DISCOVERY AND RIGHTS TO
APPEAL IN ARBITRATION ARE GENERALLY MORE LIMITED THAN IN A LAWSUIT, AND OTHER
RIGHTS THAT YOU AND WE WOULD HAVE IN COURT MAY NOT BE AVAILABLE IN ARBITRATION.
Any
claim or dispute, whether in contract, tort, statute or otherwise (including
the interpretation and scope of this Arbitration Provision, and the
arbitrability of the claim or dispute), between you and us or our employees,
agents, successors or assigns, which arises out of or relates to your credit
application, purchase or condition of this vehicle, this contract or any
resulting transaction or relationship (including any such relationship with
third parties who do not sign this contract) shall, at your or our election, be
resolved by neutral, binding arbitration and not by a court action […]
(Ibid.)
In
opposition, Plaintiff argues that Defendant has no standing as a non-signatory
to invoke arbitration because there is no principal-agent relationship, no
third-party beneficiary relationship, and because the doctrine of equitable
estoppel does not apply. In particular, Plaintiff alleges that the agreement
was purely between Plaintiff and the non-party selling dealership, and that his
claims against Defendant in no way reference the underlying RISC.
Where a nonsignatory seeks to enforce an
arbitration clause, the doctrine of equitable estoppel applies in two
circumstances: (1) when a signatory must rely on the terms of the written
agreement in asserting its claims against the nonsignatory or the
claims are “intimately founded in and intertwined with” the underlying
contract [citations], and (2) when the signatory alleges
substantially interdependent and concerted misconduct by
the nonsignatory and another signatory and “the allegations of
interdependent misconduct [are] founded in or intimately connected with the
obligations of the underlying agreement.” (Felisilda v. FCA US LLC (2020)
53 Cal.App.5th 486, 495.)
For several
reasons, the Court is persuaded that the doctrine of equitable estoppel applies
here.
First, Plaintiff’s Complaint not only assumes the
existence of the underlying vehicle sales contract, but necessarily relies on
this contract’s existence in order to assert causes of action under the
Song-Beverly Consumer Warranty Act. While Plaintiff may argue otherwise,
Plaintiff received the Subject Vehicle and manufacturer warranties when he
executed the RISC. If Plaintiff did not enter into the RISC, he would not have
received the Subject Vehicle or the corresponding warranties and certifications
from Defendant. Defendant’s duty to
comply with warranties arose only after Plaintiff purchased the vehicle.

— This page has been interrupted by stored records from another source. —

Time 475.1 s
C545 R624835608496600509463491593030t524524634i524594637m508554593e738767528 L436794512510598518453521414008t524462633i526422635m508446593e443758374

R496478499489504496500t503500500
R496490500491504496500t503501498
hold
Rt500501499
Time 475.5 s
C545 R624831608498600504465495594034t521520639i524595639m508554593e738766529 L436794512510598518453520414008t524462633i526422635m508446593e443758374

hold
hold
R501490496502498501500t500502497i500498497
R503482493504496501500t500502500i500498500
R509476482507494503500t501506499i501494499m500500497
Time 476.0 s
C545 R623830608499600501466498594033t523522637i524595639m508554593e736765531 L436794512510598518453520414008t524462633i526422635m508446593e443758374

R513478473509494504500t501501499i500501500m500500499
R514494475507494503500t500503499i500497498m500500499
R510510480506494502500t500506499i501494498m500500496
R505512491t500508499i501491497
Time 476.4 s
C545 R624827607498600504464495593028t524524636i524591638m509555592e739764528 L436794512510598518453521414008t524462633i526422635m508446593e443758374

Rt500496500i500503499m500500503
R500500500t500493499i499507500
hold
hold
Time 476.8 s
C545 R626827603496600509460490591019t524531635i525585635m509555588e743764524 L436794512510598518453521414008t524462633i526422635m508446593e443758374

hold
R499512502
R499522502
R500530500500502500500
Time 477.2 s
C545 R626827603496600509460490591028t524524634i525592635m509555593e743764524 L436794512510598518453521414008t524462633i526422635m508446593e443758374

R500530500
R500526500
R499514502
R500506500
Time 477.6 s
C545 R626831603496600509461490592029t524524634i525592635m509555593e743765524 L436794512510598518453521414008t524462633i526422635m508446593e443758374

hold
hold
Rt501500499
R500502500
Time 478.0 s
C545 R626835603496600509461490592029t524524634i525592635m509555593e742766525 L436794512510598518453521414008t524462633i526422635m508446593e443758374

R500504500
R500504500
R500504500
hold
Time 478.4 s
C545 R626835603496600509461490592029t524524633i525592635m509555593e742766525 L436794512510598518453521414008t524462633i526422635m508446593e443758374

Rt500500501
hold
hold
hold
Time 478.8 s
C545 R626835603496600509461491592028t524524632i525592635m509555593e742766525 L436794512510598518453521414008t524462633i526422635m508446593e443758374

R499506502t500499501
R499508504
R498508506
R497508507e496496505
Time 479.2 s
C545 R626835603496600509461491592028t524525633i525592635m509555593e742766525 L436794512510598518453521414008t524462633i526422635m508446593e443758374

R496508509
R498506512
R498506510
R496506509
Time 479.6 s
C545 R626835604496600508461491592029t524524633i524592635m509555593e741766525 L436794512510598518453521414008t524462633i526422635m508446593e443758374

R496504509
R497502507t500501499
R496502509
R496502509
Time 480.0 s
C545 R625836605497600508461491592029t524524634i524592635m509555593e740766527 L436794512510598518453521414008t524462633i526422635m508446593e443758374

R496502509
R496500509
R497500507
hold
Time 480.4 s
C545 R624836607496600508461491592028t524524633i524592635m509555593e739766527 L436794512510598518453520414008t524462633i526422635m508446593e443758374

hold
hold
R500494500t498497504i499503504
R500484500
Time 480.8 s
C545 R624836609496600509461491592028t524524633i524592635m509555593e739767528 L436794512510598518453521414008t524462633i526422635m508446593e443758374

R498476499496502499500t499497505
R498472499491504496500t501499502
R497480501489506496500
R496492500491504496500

Second, Plaintiff’s Song-Beverly claims all directly relate
to the “condition” of the subject vehicle that Plaintiff alleges violated
warranties received via the sales contract.
Specifically, Plaintiff’s Complaint
alleges the Subject Vehicle contained warning light defects (Complaint ¶ 11) and Defendant was
unable to conform the Subject Vehicle to its express warranties and failed to
disclose these defects (Complaint ¶¶ 11, 13.) As such, Plaintiff’s claim are intimately founded in and
intertwined with the underlying contract and the condition of the vehicle
bought subject to that contract.
In sum, all of Plaintiff’s claims center on the
condition of the Subject Vehicle, and arise from the purchase of the Subject
Vehicle. Given that Plaintiff’s claims are intertwined with the “purchase or
condition” of the vehicle, and given that Plaintiff’s claim relies on the
existence of the underlying sales contract, the doctrine of equitable estoppel
applies. (Felisilda, supra,
53 Cal.App.5th at p. 495.)
B.
Covered Claims
As set forth
above, Plaintiff’s claims against Defendant arise out of the purchase and
condition of the subject vehicle, and thus fall within the scope of the
arbitration agreement.
Given that
Defendant has established by a preponderance of the evidence that an
arbitration agreement exists, and that Plaintiff’s claims are covered by that
agreement, the burden shifts to the Plaintiff to establish that the arbitration
clause should not be enforced. (Pinnacle
Museum Tower Assn. v. Pinnacle Market Development (US), LLC (2012) 55
Cal.4th 223, 236. (Pinnacle).)
II.
Plaintiff’s Burden
The party
opposing arbitration bears the burden of proving, by a preponderance of the
evidence any defense, such as unconscionability or duress. (Pinnacle, supra, 55 Cal.4th at p. 236.)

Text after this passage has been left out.